İsviçre ekonomisine bakış
Edibe Gölgeli
Basel Kanton Milletvekili
Ekonomist
edibe.goelgeli@gmail.com
İsviçre ekonomisi şu an her zamankinden daha iyi durumda diyebiliriz. Avrupa’daki mali ve euro krizi İsviçre’yi hiçbir şekilde etkilemezken, İsviçre ekonomisi son yılda yüzde 2’lik bir büyüme kaydetti. Bununla birlikte İsviçre’de işsizlik oranları da rekor sayılabilecek derecede düşük bir seviyeye geriledi.
Benim için mükemmel olan bu görünüm toplumsal yapı için pek de hoşnut bir durum yaratmıyor, tersine toplumda büyük bir güvensizlik oluşturuyor. Bunun nedeni ise, bütün bu ekonomik başarılara rağmen, toplumsal gelirden eşit ölçüde yararlanmaların görülememesi.
Özel sektörde var olan ücretlendirme farkları gün geçtikçe daha çok artarken, buna paralel olarak sıradan insanlarda işini kaybetme korkusu da artıyor.
Çok sayıda şirket ve bankanın şüpheli iş uygulamaları ve sınırsız ikramiye ödemeleri İsviçre ekonomisine ciddi zararlar veriyor. Özelikle üst tabakadan olan menejerlerin sınırsız kazanmalarına ön açan uygulamalar toplumda hoşnutsuzluğa sebep oluyor.

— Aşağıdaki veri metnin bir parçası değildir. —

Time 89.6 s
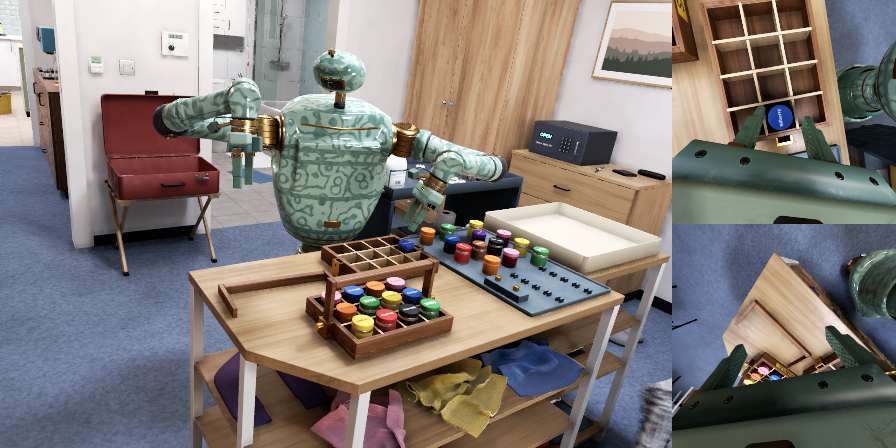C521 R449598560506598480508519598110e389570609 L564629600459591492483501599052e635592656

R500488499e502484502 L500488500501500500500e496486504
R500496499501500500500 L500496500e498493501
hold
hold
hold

Bu durum ekonomi çevrelerince her ne kadar problem olarak ciddiyete alınmasa da özünde çok derin sorunlara gebe.
Ekonominin iki yüzü
Bir taraftan refah dolu bir yaşam seçeneği sunulurken, diğer taraftan da üretmeyen, doğal kaynakları tüketen bir toplum yapısı mevcut. Uzun vadede baktığımızda, refah içinde görünen bu yaşam biçiminin aslında ciddi anlamda tehdit altında olduğunu söyleyebiliriz. Çünkü ekonominin güvenilir hale gelmesi insanlara güvenli iş ortamlarının sağlanabilmesi ile mümkündür. Bu şeklide ortaya çıkan refah, ülkelerin ekonomisini de geliştirip ayakta tutar.
Refah
Birçok insan için zaman ve sağlık, paraya ve prestije göre daha önemlidir. Burada kendimize“ Nasıl yaşamak istiyoruz“ sorusunu sormamız gerekiyor. Günümüzde yüksek sosyal ve çevresel standartlara dayanan çalışma modelleri ortaya koymak, aile ve arkadaşlık ilişkileri için daha fazla zaman ayırabilmek varlıklı toplumların ifadesi sayılıyor.
Bununla bağlantılı asgari ücretleri de göz ününde bulundurmak, annelik hakklarını daha da arttırmak ,aileli olan işçi kesimine daha çok sosyal haklar tanımak sosyal yapı için daha sağlıklı olacaktır. Bunun için özel sektöre çok ciddi görevler düşüyor.